Brachetto: la crisi sulle spalle degli agricoltori

 Le difficoltà dei produttori di uve brachetto continua e i costi della crisi gravano da anni sulle spalle delle aziende agricole.
I costi di produzione non sono coperti dai magri ricavi della vendita delle uve della Docg, e la speranza di un rilancio del prodotto legata anche all’Acqui secco non potrà dare risultati nel breve periodo.
Per questi motivi i produttori della Cia di Acqui Terme alla richiesta del Consorzio di Tutela di riduzione della resa hanno dato parere favorevole,  al fine di ridurre le giacenze che sono presenti  nelle cantine ed evitare un collasso del mercato delle uve.

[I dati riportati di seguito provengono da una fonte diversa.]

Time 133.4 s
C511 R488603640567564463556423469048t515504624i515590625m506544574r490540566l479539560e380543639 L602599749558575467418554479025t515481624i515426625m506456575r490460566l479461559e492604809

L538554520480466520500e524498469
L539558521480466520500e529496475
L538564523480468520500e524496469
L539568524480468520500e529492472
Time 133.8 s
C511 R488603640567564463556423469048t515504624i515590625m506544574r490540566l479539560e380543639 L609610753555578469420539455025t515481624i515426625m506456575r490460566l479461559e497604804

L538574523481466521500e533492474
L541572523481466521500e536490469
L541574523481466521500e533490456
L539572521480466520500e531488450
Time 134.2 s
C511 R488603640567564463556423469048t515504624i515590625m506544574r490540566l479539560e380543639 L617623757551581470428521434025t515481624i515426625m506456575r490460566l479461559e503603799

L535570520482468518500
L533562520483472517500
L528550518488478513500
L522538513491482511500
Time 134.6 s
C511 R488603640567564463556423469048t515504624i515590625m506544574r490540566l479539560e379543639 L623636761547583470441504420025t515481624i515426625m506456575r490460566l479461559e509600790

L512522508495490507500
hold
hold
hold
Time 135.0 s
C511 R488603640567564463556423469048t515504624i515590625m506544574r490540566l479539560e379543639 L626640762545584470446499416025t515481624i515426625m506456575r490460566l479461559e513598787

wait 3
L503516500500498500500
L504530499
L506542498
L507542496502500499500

Piero Trinchero dirigente della Cia di Acqui, evidenzia che “è necessario un rialzo del prezzo delle uve, fermo da molto tempo che permetterebbe, seppur parzialmente, il recupero dei costi di produzione sostenuti dagli agricoltori, solo così potremo mantenere in vita il patrimonio vitato del Brachetto che è parte integrante della storia del nostro territorio”.
Sull’aumento del prezzo la Cia di Acqui terme si impegna con i propri associati, e pur sapendo quanto sia difficile ottenere un risultato positivo, farà quanto nelle sue possibilità per ottenerlo.